Willie Mays, Christopher Walken & the Next Napa Valley


Willie Mays was the National League’s Rookie of the Year in 1951. Though Jackie Robinson had received the same honor in 1947, winning the award as black man then still required an especially impressive level of performance. In 1954, Mays returned to the MLB after missing a year due to military service. He hit .345, homered 41 times, led the league in triples, and was voted MVP. That same year, he wowed the country with an over-the-shoulder catch, whirl, and throw, 420 feet from home plate during the World Series.

Mays retired in 1973 with a lifetime batting average of .302. Despite having missed 1953 entirely, he’d amassed 660 home runs, 523 doubles, and 331 stolen bases. I watched a lot of baseball in the decade that followed. And I can’t count the number of times some broadcaster or baseball writer dubbed a rookie “the next Willie Mays.” None of them were. 

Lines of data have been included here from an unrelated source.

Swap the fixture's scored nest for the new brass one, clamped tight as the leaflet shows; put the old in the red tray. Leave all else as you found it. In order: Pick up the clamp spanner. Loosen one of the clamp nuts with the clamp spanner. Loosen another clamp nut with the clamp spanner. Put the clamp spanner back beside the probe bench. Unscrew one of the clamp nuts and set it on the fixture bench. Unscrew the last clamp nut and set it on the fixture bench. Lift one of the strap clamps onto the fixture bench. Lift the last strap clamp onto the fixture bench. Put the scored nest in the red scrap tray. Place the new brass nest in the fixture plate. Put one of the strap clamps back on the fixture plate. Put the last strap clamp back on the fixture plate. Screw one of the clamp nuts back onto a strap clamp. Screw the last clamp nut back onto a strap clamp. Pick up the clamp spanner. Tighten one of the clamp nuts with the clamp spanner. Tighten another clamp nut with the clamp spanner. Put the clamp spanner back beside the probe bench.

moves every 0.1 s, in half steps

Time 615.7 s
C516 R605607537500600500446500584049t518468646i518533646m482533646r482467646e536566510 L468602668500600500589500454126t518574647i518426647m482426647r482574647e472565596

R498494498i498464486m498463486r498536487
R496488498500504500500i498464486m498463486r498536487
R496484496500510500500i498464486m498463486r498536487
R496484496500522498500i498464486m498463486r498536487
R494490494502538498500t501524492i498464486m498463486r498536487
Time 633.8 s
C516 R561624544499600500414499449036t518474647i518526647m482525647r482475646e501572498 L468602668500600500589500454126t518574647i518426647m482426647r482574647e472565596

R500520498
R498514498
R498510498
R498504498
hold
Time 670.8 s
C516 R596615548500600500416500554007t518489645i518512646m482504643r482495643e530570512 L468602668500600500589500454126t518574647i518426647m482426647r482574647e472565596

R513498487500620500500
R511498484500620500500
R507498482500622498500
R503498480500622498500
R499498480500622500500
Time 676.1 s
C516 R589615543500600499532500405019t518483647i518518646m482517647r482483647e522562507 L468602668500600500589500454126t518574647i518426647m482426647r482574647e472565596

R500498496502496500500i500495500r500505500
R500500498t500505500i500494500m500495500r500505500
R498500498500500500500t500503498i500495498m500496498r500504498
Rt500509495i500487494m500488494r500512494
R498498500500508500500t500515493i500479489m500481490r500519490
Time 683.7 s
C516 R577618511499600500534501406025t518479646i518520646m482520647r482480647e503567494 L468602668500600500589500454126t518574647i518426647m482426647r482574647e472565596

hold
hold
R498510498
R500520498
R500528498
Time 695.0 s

How could anyone have been the next Willie Mays? Even if they somehow matched his stats—and not even Ken Griffey Jr. did—they still wouldn’t have been Willie Mays. They wouldn’t employ his distinctive basket-catch in the outfield. They wouldn’t be known for playing stickball with kids in the street after games. They probably wouldn’t have a song written about them either.

Time and time again, I see headlines touting some wine region as “the next Napa Valley.” That makes no more sense than suggesting a ballplayer is the next Willie Mays. The wine world, including those regions, will be better if we stop making such suggestions.

I get it. Napa Valley is famous for great Cabernet Sauvignon. Other regions aspire to that. But, no matter how good their wine and how renowned their AVA becomes, they will never be Napa Valley. Because they are a different place with different soils, topography, and mesoclimates. Even if they hire winemakers from Napa Valley, and some do, the region can’t be Napa Valley.

People use “the next Napa Valley” as shorthand for a place which they think may develop a stellar reputation for Cabernet Sauvignon and will be able to those wines for high prices. Regions may have those goals, and even achieve them, but the comparison is lazy. It is also unhelpful.

Why compare oneself to something one can never be? Not until California wineries stopped selling “Claret” and “Chablis” did they begin to really make a name for themselves. Bands can make a living playing covers, but they never become huge unless they succeed with songs uniquely their own.

Even if a region successfully recreated almost everything about Napa Valley, they’d still come up short when it comes to sales. Christopher Walken is an actor beloved for his unconventional appearance and the entirely unique tone and cadence of his speech. He was once asked how he gets roles, given how unconventional he is,. He answered, “Sometimes, they’re looking for a Christopher Walken-type and I happen to be the very best at that.” If someone wants a Walken-type, they hire Walken. If someone wants a Napa Valley-style wine, 95% of the time they will order wine from Napa Valley.

As good as Napa Valley is, and that’s very, very good, it is not without problems and detractors too. Some people buy into the stereotype that all its wines are over-ripe, over-oaked, and lack distinctiveness. It’s an agricultural monoculture and dominated by a single variety. It’s expensive to live and travel in. I could go on.

Any region which paints itself as the new Napa Valley is claiming not just epic status for Cabernet Sauvignon, but also Napa Valley’s baggage. Thus “the next Napa Valley” is a poor phrase for headline writers to use. It leaves much to personal interpretation and may lose readers before they even read the first paragraph.

There are many reasons we should not use the phrase “the next Napa Valley.” I can’t think of a single, beneficial reason for doing so. So let’s be the next David Copperfield and make it disappear.

And let’s also wish Willie Mays a happy 88th birthday today!